Unlike mutual funds or listed equities, AIFs are structured as closed-ended vehicles with lock-ins stretching seven to ten years. While that mirrors global private fund practices, it restricts participation to ultra-HNIs and institutions willing to forgo access to their capital for nearly a decade. If AIFs are to break out of this narrow orbit and enter the financial mainstream, India must create mechanisms for liquidity.

Global Lessons
Mature markets abroad have already demonstrated how liquidity can transform private capital. Two models dominate: investor-driven secondary transactions, where limited partners sell fund commitments to new entrants; and manager-led secondaries, where fund houses orchestrate structured exits for investors while retaining prized assets. Both approaches have normalised early exits and wider entry points, fostering confidence and scale.
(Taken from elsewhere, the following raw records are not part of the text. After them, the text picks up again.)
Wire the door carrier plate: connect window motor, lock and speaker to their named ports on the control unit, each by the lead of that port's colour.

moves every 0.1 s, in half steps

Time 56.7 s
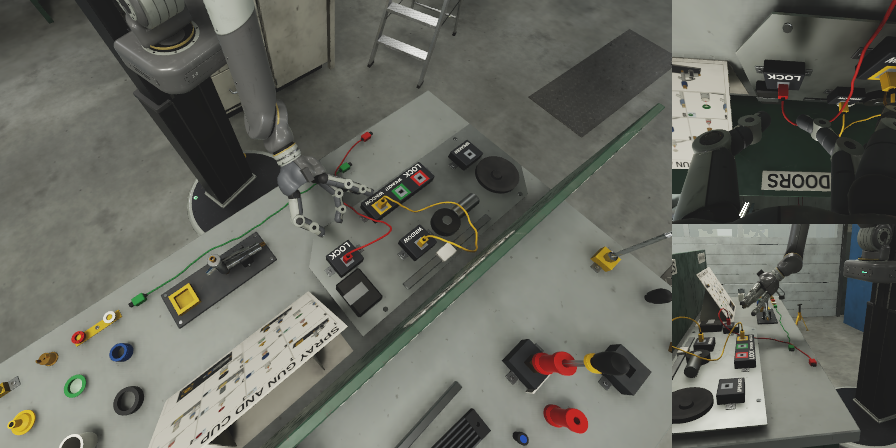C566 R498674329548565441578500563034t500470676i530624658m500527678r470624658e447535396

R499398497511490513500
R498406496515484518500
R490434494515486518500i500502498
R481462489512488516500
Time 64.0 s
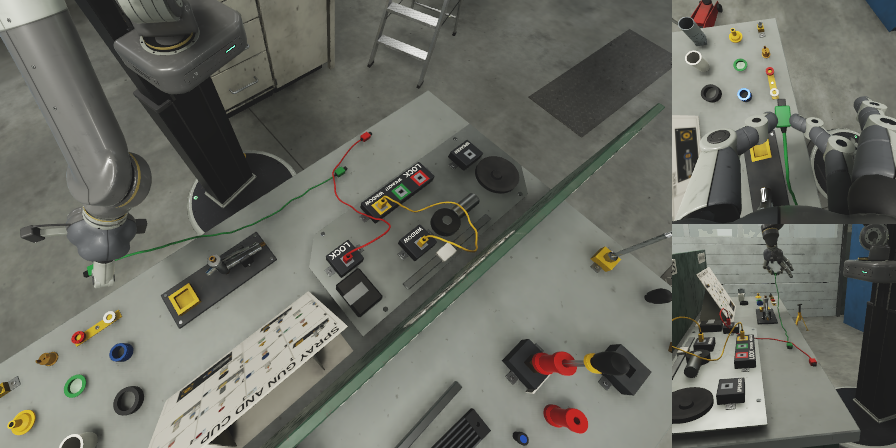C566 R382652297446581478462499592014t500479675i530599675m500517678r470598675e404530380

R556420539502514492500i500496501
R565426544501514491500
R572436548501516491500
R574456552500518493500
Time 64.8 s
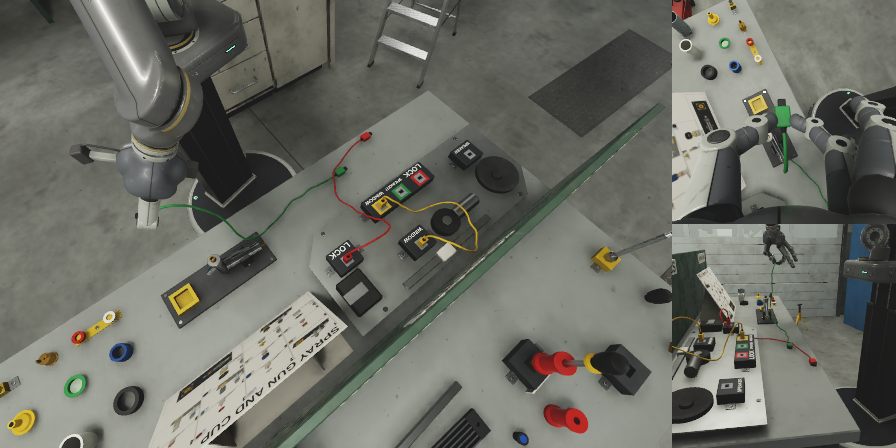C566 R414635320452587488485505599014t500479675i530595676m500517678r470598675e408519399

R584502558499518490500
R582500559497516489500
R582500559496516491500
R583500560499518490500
There is little reason why India cannot adapt these mechanisms to its own ecosystem.

Here’s why liquidity matters now:

Liquidity is not a luxury; it is the precondition for the next phase of growth. Consider the gains:

Expanding Access: The lack of exit options deters many mass-affluent investors. Structured exit windows or secondary platforms would make AIFs less forbidding and widen the investor base.

Price Discovery and Trust: At present, AIF valuations are opaque and largely based on internal NAV calculations. Secondary transactions would create reference prices, improving transparency and enhancing investor confidence—crucial for an industry that still struggles with perception gaps.

Portfolio Flexibility: Investors’ lives change, capital needs emerge, portfolios require rebalancing. Flexibility to exit partially or transfer holdings would make AIFs more user-friendly, without diluting their sophistication.

Accelerating Capital Flows: Liquidity could attract the next wave of domestic capital into AIFs—critical if India wants its private markets to scale globally.

Building an Ecosystem: Liquidity doesn’t just serve investors; it creates business opportunities. Just as platforms like STAR MF revolutionised mutual funds, dedicated AIF secondary platforms could emerge, complete with market-makers. This could deepen the entire alternatives ecosystem.

Unlocking Institutional Participation: Investors are typically wary of illiquid products. A credible secondary market would ease those concerns and unleash a wave of institutional capital into alternatives.

Fund managers need not view liquidity as a threat to their model of patient capital. On the contrary, it can be a catalyst that takes the industry from a niche to a systematically significant scale. India’s investors are becoming more sophisticated, but they also demand optionality. If AIFs can provide both high-return potential and credible exit pathways, they will capture far more than the narrow slice of ultra-wealthy money they do today.

The past decade has proved that alternatives can thrive in India. The next will depend on whether the market can offer not just products, but pathways in and out. Liquidity is the missing link, and without it, India’s AIF revolution risks stalling just short of maturity.